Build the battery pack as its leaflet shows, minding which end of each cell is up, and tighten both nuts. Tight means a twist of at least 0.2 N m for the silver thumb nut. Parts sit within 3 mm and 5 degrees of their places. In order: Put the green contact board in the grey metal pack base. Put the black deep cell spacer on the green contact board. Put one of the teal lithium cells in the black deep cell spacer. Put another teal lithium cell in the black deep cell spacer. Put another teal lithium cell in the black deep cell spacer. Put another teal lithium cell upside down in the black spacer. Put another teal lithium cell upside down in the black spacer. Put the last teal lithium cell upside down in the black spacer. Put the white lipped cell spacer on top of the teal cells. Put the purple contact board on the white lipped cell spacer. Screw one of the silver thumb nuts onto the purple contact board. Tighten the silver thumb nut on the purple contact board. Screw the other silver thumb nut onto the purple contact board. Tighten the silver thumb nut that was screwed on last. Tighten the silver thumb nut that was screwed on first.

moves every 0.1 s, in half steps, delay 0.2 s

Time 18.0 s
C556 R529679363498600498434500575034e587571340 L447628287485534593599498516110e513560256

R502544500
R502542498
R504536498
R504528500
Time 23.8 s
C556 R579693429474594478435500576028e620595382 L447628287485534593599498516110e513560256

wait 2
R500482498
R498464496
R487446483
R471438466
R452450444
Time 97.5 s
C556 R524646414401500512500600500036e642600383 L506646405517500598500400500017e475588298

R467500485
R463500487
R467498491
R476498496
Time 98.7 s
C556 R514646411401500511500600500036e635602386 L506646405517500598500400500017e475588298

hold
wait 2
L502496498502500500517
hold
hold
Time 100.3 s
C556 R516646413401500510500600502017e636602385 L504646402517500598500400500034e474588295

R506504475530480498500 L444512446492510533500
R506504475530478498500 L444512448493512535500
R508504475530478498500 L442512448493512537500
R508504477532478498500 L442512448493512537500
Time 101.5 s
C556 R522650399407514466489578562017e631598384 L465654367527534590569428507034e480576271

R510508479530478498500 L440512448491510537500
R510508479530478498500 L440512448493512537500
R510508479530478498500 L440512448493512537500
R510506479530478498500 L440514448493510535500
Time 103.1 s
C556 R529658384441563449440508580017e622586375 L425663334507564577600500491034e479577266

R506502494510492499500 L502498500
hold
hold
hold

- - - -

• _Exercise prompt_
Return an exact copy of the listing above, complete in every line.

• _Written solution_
Build the battery pack as its leaflet shows, minding which end of each cell is up, and tighten both nuts. Tight means a twist of at least 0.2 N m for the silver thumb nut. Parts sit within 3 mm and 5 degrees of their places. In order: Put the green contact board in the grey metal pack base. Put the black deep cell spacer on the green contact board. Put one of the teal lithium cells in the black deep cell spacer. Put another teal lithium cell in the black deep cell spacer. Put another teal lithium cell in the black deep cell spacer. Put another teal lithium cell upside down in the black spacer. Put another teal lithium cell upside down in the black spacer. Put the last teal lithium cell upside down in the black spacer. Put the white lipped cell spacer on top of the teal cells. Put the purple contact board on the white lipped cell spacer. Screw one of the silver thumb nuts onto the purple contact board. Tighten the silver thumb nut on the purple contact board. Screw the other silver thumb nut onto the purple contact board. Tighten the silver thumb nut that was screwed on last. Tighten the silver thumb nut that was screwed on first.

moves every 0.1 s, in half steps, delay 0.2 s

Time 18.0 s
C556 R529679363498600498434500575034e587571340 L447628287485534593599498516110e513560256

R502544500
R502542498
R504536498
R504528500
Time 23.8 s
C556 R579693429474594478435500576028e620595382 L447628287485534593599498516110e513560256

wait 2
R500482498
R498464496
R487446483
R471438466
R452450444
Time 97.5 s
C556 R524646414401500512500600500036e642600383 L506646405517500598500400500017e475588298

R467500485
R463500487
R467498491
R476498496
Time 98.7 s
C556 R514646411401500511500600500036e635602386 L506646405517500598500400500017e475588298

hold
wait 2
L502496498502500500517
hold
hold
Time 100.3 s
C556 R516646413401500510500600502017e636602385 L504646402517500598500400500034e474588295

R506504475530480498500 L444512446492510533500
R506504475530478498500 L444512448493512535500
R508504475530478498500 L442512448493512537500
R508504477532478498500 L442512448493512537500
Time 101.5 s
C556 R522650399407514466489578562017e631598384 L465654367527534590569428507034e480576271

R510508479530478498500 L440512448491510537500
R510508479530478498500 L440512448493512537500
R510508479530478498500 L440512448493512537500
R510506479530478498500 L440514448493510535500
Time 103.1 s
C556 R529658384441563449440508580017e622586375 L425663334507564577600500491034e479577266

R506502494510492499500 L502498500
hold
hold
hold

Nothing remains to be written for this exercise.